Find duplicate files

https://dupeguru.voltaicideas.net

GNU General Public License v3.0

5.44k stars 415 forks source link

Very slow file collection #962

Open fotico opened 2 years ago

fotico commented 2 years ago

Describe the bug File collection is very slow.

To Reproduce

Add an entire drive (>1M files)
Start a normal scan
"Collecting files to scan" step takes 3 hours

Expected behavior Scan the drive should be done in under 20 minutes. A full scan using WinDirStat on the same drive, which also collects file sizes, takes about 10 minutes in total

Desktop

OS: Windows 8.1

chchia commented 2 years ago

second that.

i intentionally make 3 programs to run on the same folder hosted in Synology shared with 2 millions files at the same time:

WizTree running on windows, completed in about 8 minutes.
CZKawka running on Linux box, completed in about 10 minutes
Dupeguru running on the same Linux box, completed about 18 minutes

somehow Dupeguru is slower in collecting files for scan.

Dobatymo commented 2 years ago

os.walk should be replaced with os.scandir and the filesize collected at scan time to save on syscall per file on Windows.

arsenetar commented 2 years ago

There are multiple items impacting the performance here, os.listdir is still used in some places, the file and folder classes are implementing functionality that may now be better to leave to other python base classes and methods, really there would need to be a bit of rework to really improve performance here, updating the one os.walk call with os.scandir (which is used by os.walk internally) does yield an improvement however other parts of the file and folder collection need additional updates to see any drastic improvement it seems from some local testing.

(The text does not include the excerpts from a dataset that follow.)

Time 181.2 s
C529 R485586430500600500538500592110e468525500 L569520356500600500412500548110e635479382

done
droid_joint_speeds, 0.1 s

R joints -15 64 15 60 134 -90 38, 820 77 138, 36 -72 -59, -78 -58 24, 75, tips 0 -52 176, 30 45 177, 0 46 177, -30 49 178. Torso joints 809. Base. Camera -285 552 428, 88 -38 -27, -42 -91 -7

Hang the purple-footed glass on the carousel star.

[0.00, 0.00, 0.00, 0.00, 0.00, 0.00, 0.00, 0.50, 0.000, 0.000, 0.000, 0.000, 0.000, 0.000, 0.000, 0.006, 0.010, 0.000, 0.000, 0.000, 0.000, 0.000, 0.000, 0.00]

arsenetar commented 2 years ago

I have confirmed with some initial testing that it is possible to see significant performance improvements rewriting the underlying file and folder classes around os.scandir and the resulting os.DirEntry objects, depending on the particular operation I saw a 4x to 10x improvement in speed. This will take a bit to pull these sort of changes in as there are other updates to make sure all existing functionality remains (my testing was focused on the collection and scan portion only).

chchia commented 2 years ago

i will be available for test if you need.

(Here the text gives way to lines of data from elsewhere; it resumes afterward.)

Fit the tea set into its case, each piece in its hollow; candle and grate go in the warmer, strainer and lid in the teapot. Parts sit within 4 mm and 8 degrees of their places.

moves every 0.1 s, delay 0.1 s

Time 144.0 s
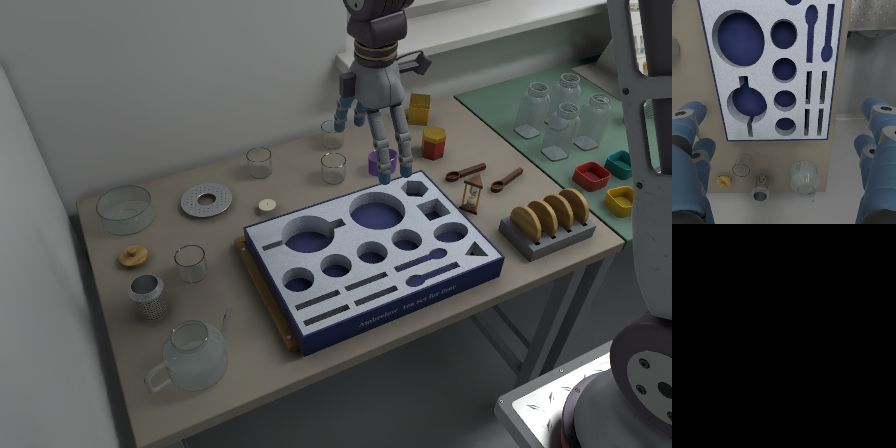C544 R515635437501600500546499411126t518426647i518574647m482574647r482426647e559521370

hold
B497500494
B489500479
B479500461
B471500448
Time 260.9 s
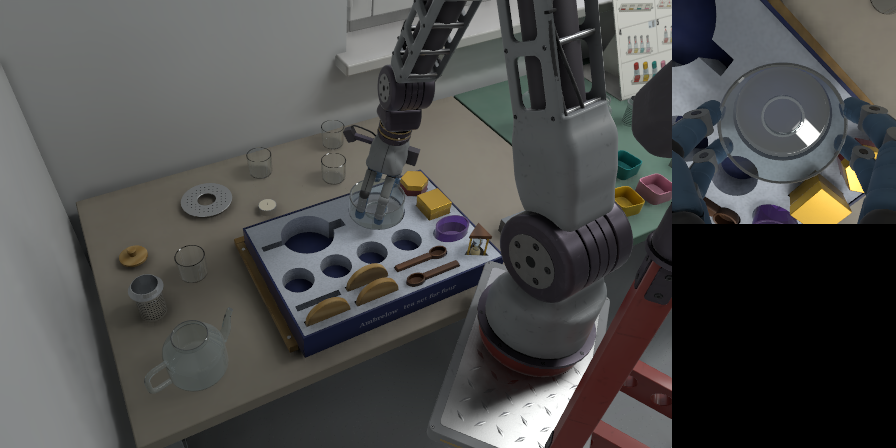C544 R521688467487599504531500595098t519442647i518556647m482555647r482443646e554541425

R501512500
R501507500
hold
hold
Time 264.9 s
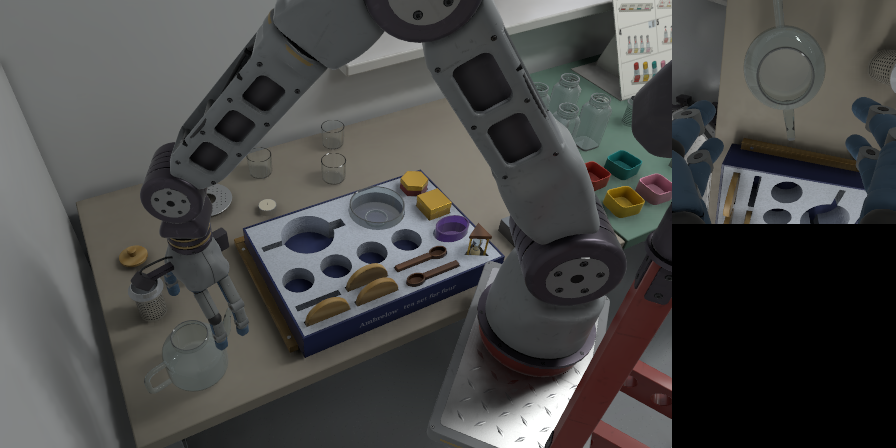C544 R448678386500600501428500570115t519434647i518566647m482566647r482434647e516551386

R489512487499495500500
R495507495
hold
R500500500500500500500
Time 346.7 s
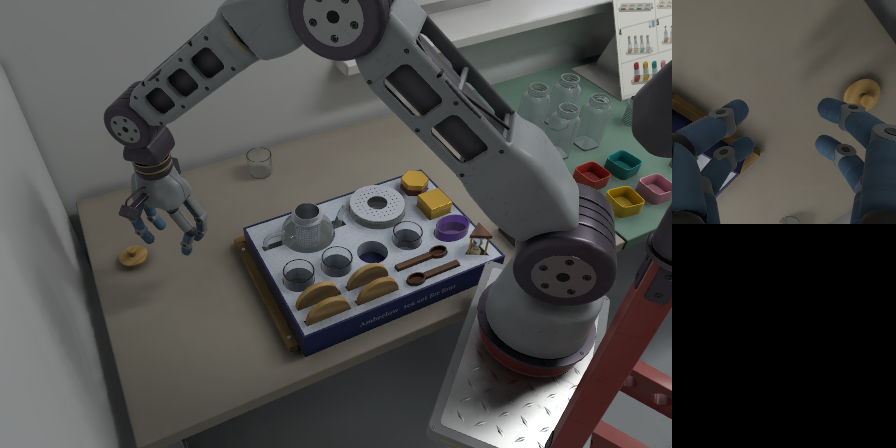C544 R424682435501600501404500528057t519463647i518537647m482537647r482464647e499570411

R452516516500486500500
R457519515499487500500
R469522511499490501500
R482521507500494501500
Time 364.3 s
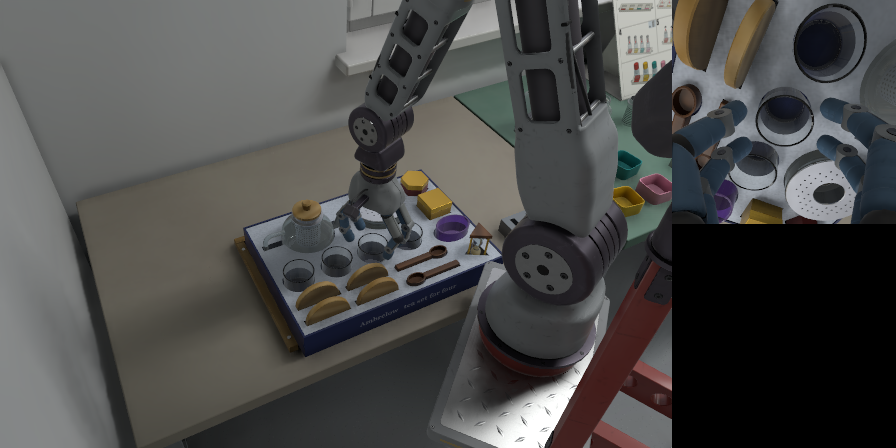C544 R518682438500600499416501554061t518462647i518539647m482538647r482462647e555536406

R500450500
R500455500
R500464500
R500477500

Dobatymo commented 2 years ago

Just linking this related feature request https://github.com/arsenetar/dupeguru/issues/959

arsenetar commented 2 years ago

@fotico, @Dobatymo and @chchia if you are interested in building from source, the latest commit https://github.com/arsenetar/dupeguru/commit/efd500ecc1eb604918da3fc01512c502912771d8 has several improvements to the file collection. In testing I am seeing some good improvements in speed and it still seems to work as expected. There is still a bit more that could be done but this seems to be much better.

chchia commented 2 years ago

i confirm latest source have much faster scan speed! thanks! it is a huge improvement.

arsenetar commented 2 years ago

@fotico, @Dobatymo, and @chchia pushed another update in https://github.com/arsenetar/dupeguru/commit/c5818b1d1f78be9201c5e3164177361fea0bf629 that adds a preference for profiling scan operations. This logs the number of calls and time spent within functions when running a scan. These logs can be used to determine where time is being spent. Right now I don't think there is a lot left to speed up beyond going to multiple threads (which I am going to put off for now) here with my testing so added the ability to get these logs to determine what users are seeing for further optimization.

chchia commented 2 years ago

thank you, how do i read the content of .profile file?

arsenetar commented 2 years ago

@chchia, sorry probably should have provided some information on that. Logs are created by python's cProfile profiler, so there are probably several ways to read them. I normally use https://jiffyclub.github.io/snakeviz/ to view them. I'll also note that there are two top level functions called captured by the profile get_dupe_groups() from scanner.py and then either get_files() or get_folders() from directories.py depending on the scan type.

arsenetar commented 2 years ago

@chchia @Dobatymo @fotico the lastest version should be faster under most circumstances. Let me know if you find otherwise.

chchia commented 2 years ago

i confirm latest version is much faster than previous.